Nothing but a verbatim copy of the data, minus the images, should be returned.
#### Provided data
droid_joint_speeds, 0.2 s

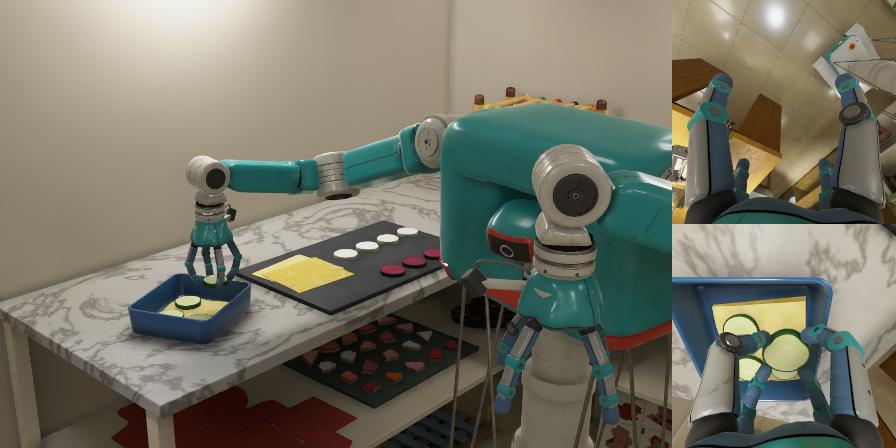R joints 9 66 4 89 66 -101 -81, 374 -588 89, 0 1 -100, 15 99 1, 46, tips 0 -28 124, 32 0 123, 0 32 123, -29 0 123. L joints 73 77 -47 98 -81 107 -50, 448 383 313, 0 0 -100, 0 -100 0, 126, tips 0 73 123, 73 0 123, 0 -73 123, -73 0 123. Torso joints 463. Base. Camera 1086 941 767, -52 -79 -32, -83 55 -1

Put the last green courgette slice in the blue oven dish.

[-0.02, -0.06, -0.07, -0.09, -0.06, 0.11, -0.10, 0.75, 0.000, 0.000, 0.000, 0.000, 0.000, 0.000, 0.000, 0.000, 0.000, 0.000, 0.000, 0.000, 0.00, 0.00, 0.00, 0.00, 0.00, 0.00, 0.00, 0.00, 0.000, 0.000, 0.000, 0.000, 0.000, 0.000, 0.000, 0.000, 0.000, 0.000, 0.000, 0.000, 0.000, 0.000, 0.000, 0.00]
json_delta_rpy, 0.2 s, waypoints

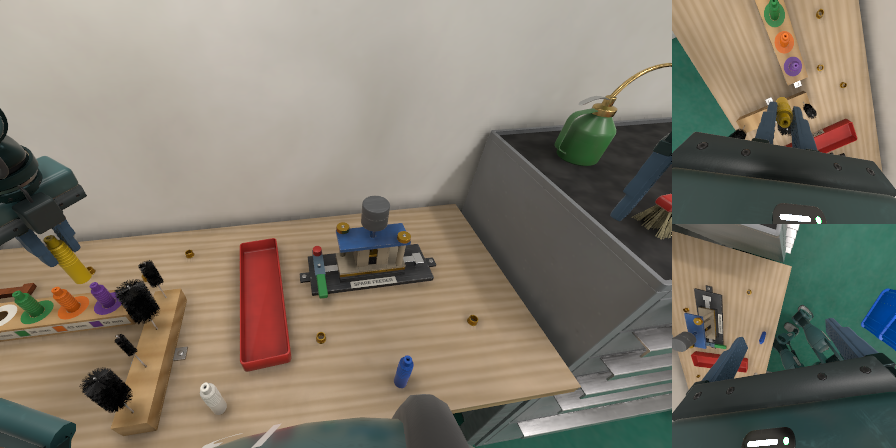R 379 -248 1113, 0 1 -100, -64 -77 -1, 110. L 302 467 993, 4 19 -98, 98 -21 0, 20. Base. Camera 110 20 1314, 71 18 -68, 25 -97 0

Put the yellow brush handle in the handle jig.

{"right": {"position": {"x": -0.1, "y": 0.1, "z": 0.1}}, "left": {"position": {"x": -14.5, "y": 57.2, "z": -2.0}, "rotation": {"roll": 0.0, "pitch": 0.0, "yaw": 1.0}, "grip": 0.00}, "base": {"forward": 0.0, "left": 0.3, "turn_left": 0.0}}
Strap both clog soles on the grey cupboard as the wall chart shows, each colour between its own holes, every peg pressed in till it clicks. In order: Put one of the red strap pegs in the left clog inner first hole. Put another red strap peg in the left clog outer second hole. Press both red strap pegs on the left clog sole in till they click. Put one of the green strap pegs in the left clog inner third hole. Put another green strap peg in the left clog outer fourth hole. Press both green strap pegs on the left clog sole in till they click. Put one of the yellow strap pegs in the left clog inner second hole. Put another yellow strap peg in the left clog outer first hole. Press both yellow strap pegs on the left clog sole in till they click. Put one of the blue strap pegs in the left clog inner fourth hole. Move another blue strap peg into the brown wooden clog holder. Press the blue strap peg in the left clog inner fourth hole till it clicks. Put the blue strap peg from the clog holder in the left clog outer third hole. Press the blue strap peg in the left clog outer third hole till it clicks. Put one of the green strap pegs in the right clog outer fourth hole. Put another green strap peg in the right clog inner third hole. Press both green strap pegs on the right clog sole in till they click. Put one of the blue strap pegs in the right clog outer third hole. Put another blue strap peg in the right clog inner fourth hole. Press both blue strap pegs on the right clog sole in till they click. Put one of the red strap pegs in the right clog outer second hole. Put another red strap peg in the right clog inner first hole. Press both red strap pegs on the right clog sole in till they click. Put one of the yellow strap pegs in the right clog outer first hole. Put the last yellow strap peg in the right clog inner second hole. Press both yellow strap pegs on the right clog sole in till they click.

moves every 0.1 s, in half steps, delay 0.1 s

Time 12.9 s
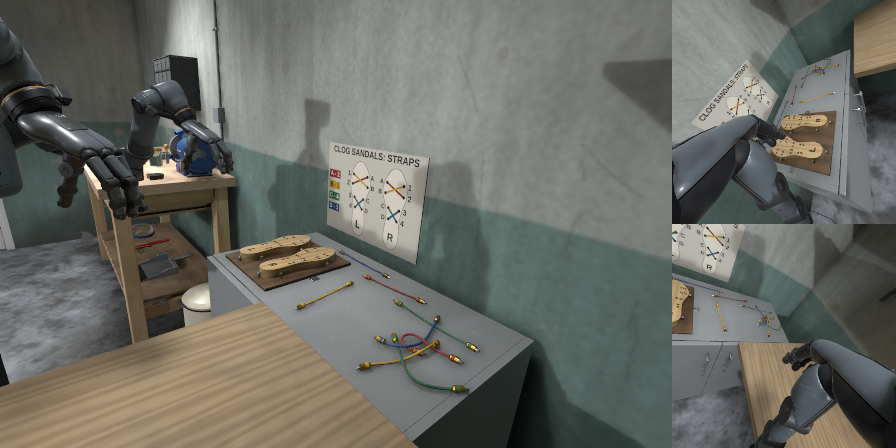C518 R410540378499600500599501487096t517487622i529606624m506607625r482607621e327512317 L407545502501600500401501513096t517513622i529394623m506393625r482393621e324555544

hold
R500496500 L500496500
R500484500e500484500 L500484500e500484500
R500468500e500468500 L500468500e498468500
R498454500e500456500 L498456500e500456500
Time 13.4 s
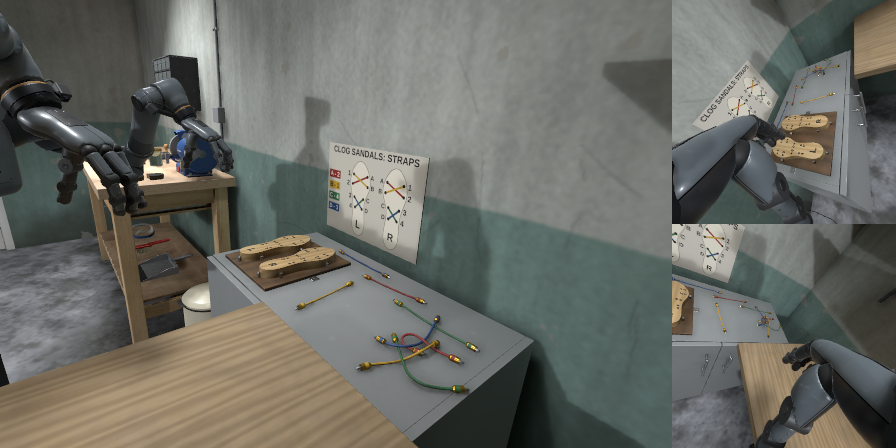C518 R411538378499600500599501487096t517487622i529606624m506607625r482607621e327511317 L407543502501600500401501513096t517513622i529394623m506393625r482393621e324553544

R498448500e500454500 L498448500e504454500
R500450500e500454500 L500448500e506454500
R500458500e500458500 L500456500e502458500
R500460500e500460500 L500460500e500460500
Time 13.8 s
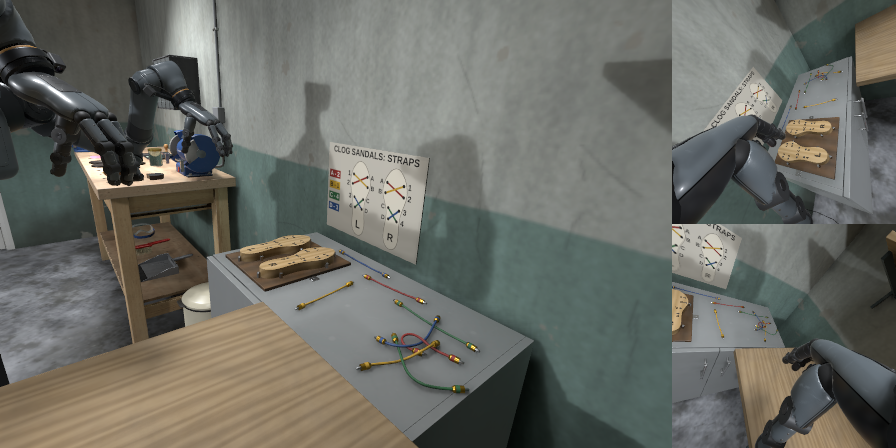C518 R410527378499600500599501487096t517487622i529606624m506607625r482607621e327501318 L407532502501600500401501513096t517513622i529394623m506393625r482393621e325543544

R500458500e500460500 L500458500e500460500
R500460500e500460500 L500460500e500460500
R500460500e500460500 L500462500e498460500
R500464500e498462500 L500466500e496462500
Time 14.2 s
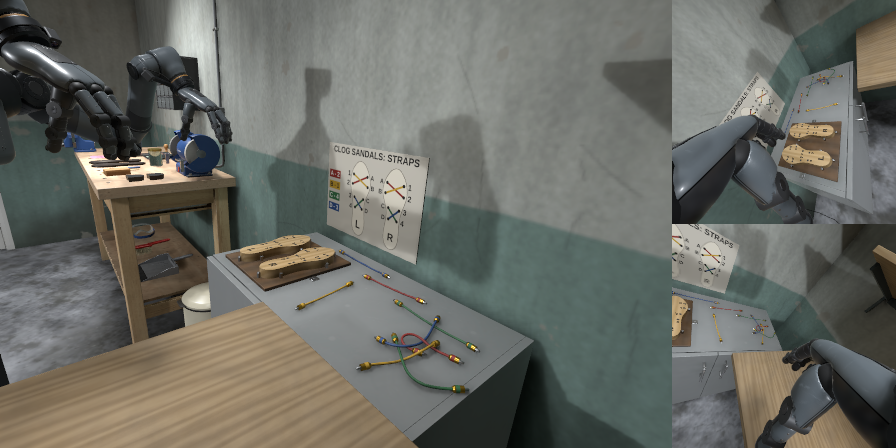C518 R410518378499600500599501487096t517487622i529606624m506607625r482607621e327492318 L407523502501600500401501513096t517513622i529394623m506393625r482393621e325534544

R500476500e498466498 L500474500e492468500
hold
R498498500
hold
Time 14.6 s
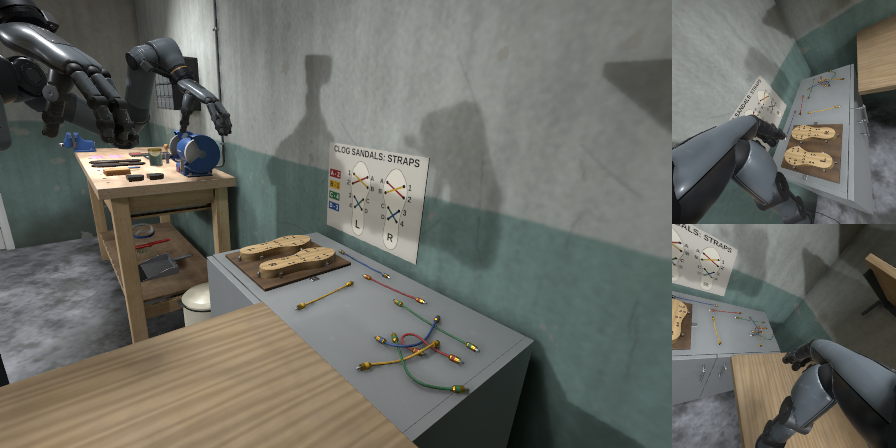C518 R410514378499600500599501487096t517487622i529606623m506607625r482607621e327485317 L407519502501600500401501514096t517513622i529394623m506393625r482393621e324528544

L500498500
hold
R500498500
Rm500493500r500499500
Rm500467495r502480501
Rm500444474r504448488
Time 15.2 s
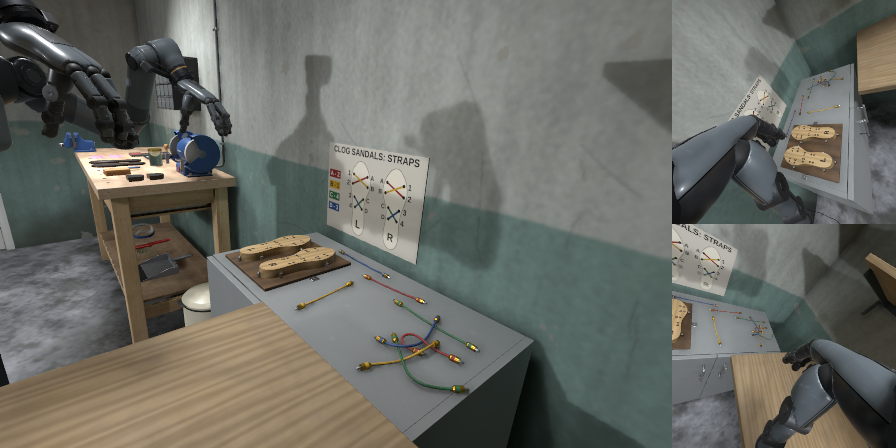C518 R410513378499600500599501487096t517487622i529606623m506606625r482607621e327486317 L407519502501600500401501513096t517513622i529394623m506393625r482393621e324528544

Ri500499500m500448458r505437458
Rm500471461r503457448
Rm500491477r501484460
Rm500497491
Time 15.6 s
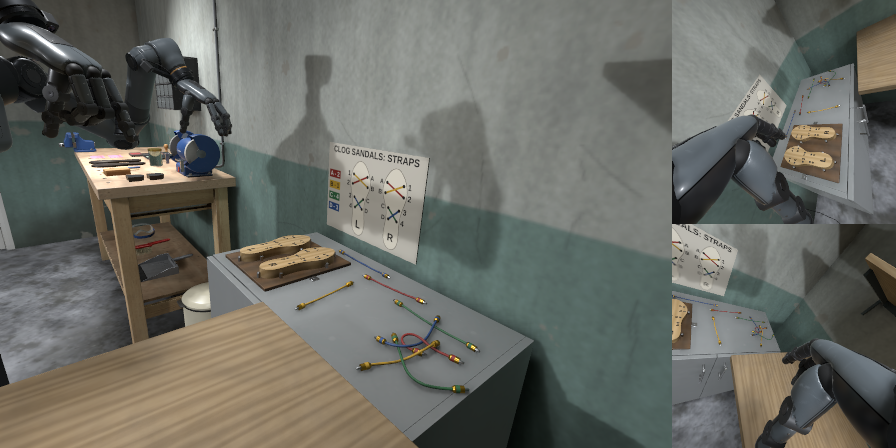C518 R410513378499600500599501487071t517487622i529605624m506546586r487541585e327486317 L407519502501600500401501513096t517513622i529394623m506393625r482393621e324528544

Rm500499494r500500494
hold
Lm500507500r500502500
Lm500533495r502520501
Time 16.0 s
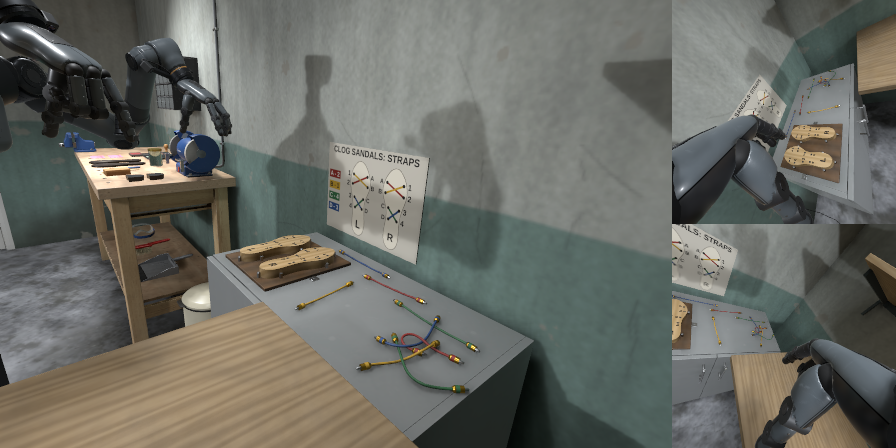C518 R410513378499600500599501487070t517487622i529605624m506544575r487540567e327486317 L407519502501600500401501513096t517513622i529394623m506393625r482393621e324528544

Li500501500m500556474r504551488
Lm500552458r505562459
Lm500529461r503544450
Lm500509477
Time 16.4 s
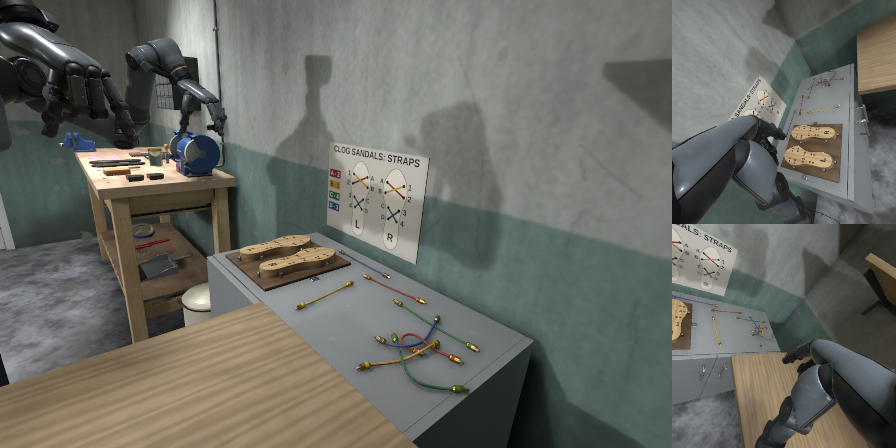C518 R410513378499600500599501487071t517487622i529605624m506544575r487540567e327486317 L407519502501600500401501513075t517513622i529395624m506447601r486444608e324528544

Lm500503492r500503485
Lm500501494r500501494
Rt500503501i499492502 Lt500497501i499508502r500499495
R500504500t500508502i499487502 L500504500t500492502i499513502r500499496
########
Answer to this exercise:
droid_joint_speeds, 0.2 s

R joints 9 66 4 89 66 -101 -81, 374 -588 89, 0 1 -100, 15 99 1, 46, tips 0 -28 124, 32 0 123, 0 32 123, -29 0 123. L joints 73 77 -47 98 -81 107 -50, 448 383 313, 0 0 -100, 0 -100 0, 126, tips 0 73 123, 73 0 123, 0 -73 123, -73 0 123. Torso joints 463. Base. Camera 1086 941 767, -52 -79 -32, -83 55 -1

Put the last green courgette slice in the blue oven dish.

[-0.02, -0.06, -0.07, -0.09, -0.06, 0.11, -0.10, 0.75, 0.000, 0.000, 0.000, 0.000, 0.000, 0.000, 0.000, 0.000, 0.000, 0.000, 0.000, 0.000, 0.00, 0.00, 0.00, 0.00, 0.00, 0.00, 0.00, 0.00, 0.000, 0.000, 0.000, 0.000, 0.000, 0.000, 0.000, 0.000, 0.000, 0.000, 0.000, 0.000, 0.000, 0.000, 0.000, 0.00]
json_delta_rpy, 0.2 s, waypoints

R 379 -248 1113, 0 1 -100, -64 -77 -1, 110. L 302 467 993, 4 19 -98, 98 -21 0, 20. Base. Camera 110 20 1314, 71 18 -68, 25 -97 0

Put the yellow brush handle in the handle jig.

{"right": {"position": {"x": -0.1, "y": 0.1, "z": 0.1}}, "left": {"position": {"x": -14.5, "y": 57.2, "z": -2.0}, "rotation": {"roll": 0.0, "pitch": 0.0, "yaw": 1.0}, "grip": 0.00}, "base": {"forward": 0.0, "left": 0.3, "turn_left": 0.0}}
Strap both clog soles on the grey cupboard as the wall chart shows, each colour between its own holes, every peg pressed in till it clicks. In order: Put one of the red strap pegs in the left clog inner first hole. Put another red strap peg in the left clog outer second hole. Press both red strap pegs on the left clog sole in till they click. Put one of the green strap pegs in the left clog inner third hole. Put another green strap peg in the left clog outer fourth hole. Press both green strap pegs on the left clog sole in till they click. Put one of the yellow strap pegs in the left clog inner second hole. Put another yellow strap peg in the left clog outer first hole. Press both yellow strap pegs on the left clog sole in till they click. Put one of the blue strap pegs in the left clog inner fourth hole. Move another blue strap peg into the brown wooden clog holder. Press the blue strap peg in the left clog inner fourth hole till it clicks. Put the blue strap peg from the clog holder in the left clog outer third hole. Press the blue strap peg in the left clog outer third hole till it clicks. Put one of the green strap pegs in the right clog outer fourth hole. Put another green strap peg in the right clog inner third hole. Press both green strap pegs on the right clog sole in till they click. Put one of the blue strap pegs in the right clog outer third hole. Put another blue strap peg in the right clog inner fourth hole. Press both blue strap pegs on the right clog sole in till they click. Put one of the red strap pegs in the right clog outer second hole. Put another red strap peg in the right clog inner first hole. Press both red strap pegs on the right clog sole in till they click. Put one of the yellow strap pegs in the right clog outer first hole. Put the last yellow strap peg in the right clog inner second hole. Press both yellow strap pegs on the right clog sole in till they click.

moves every 0.1 s, in half steps, delay 0.1 s

Time 12.9 s
C518 R410540378499600500599501487096t517487622i529606624m506607625r482607621e327512317 L407545502501600500401501513096t517513622i529394623m506393625r482393621e324555544

hold
R500496500 L500496500
R500484500e500484500 L500484500e500484500
R500468500e500468500 L500468500e498468500
R498454500e500456500 L498456500e500456500
Time 13.4 s
C518 R411538378499600500599501487096t517487622i529606624m506607625r482607621e327511317 L407543502501600500401501513096t517513622i529394623m506393625r482393621e324553544

R498448500e500454500 L498448500e504454500
R500450500e500454500 L500448500e506454500
R500458500e500458500 L500456500e502458500
R500460500e500460500 L500460500e500460500
Time 13.8 s
C518 R410527378499600500599501487096t517487622i529606624m506607625r482607621e327501318 L407532502501600500401501513096t517513622i529394623m506393625r482393621e325543544

R500458500e500460500 L500458500e500460500
R500460500e500460500 L500460500e500460500
R500460500e500460500 L500462500e498460500
R500464500e498462500 L500466500e496462500
Time 14.2 s
C518 R410518378499600500599501487096t517487622i529606624m506607625r482607621e327492318 L407523502501600500401501513096t517513622i529394623m506393625r482393621e325534544

R500476500e498466498 L500474500e492468500
hold
R498498500
hold
Time 14.6 s
C518 R410514378499600500599501487096t517487622i529606623m506607625r482607621e327485317 L407519502501600500401501514096t517513622i529394623m506393625r482393621e324528544

L500498500
hold
R500498500
Rm500493500r500499500
Rm500467495r502480501
Rm500444474r504448488
Time 15.2 s
C518 R410513378499600500599501487096t517487622i529606623m506606625r482607621e327486317 L407519502501600500401501513096t517513622i529394623m506393625r482393621e324528544

Ri500499500m500448458r505437458
Rm500471461r503457448
Rm500491477r501484460
Rm500497491
Time 15.6 s
C518 R410513378499600500599501487071t517487622i529605624m506546586r487541585e327486317 L407519502501600500401501513096t517513622i529394623m506393625r482393621e324528544

Rm500499494r500500494
hold
Lm500507500r500502500
Lm500533495r502520501
Time 16.0 s
C518 R410513378499600500599501487070t517487622i529605624m506544575r487540567e327486317 L407519502501600500401501513096t517513622i529394623m506393625r482393621e324528544

Li500501500m500556474r504551488
Lm500552458r505562459
Lm500529461r503544450
Lm500509477
Time 16.4 s
C518 R410513378499600500599501487071t517487622i529605624m506544575r487540567e327486317 L407519502501600500401501513075t517513622i529395624m506447601r486444608e324528544

Lm500503492r500503485
Lm500501494r500501494
Rt500503501i499492502 Lt500497501i499508502r500499495
R500504500t500508502i499487502 L500504500t500492502i499513502r500499496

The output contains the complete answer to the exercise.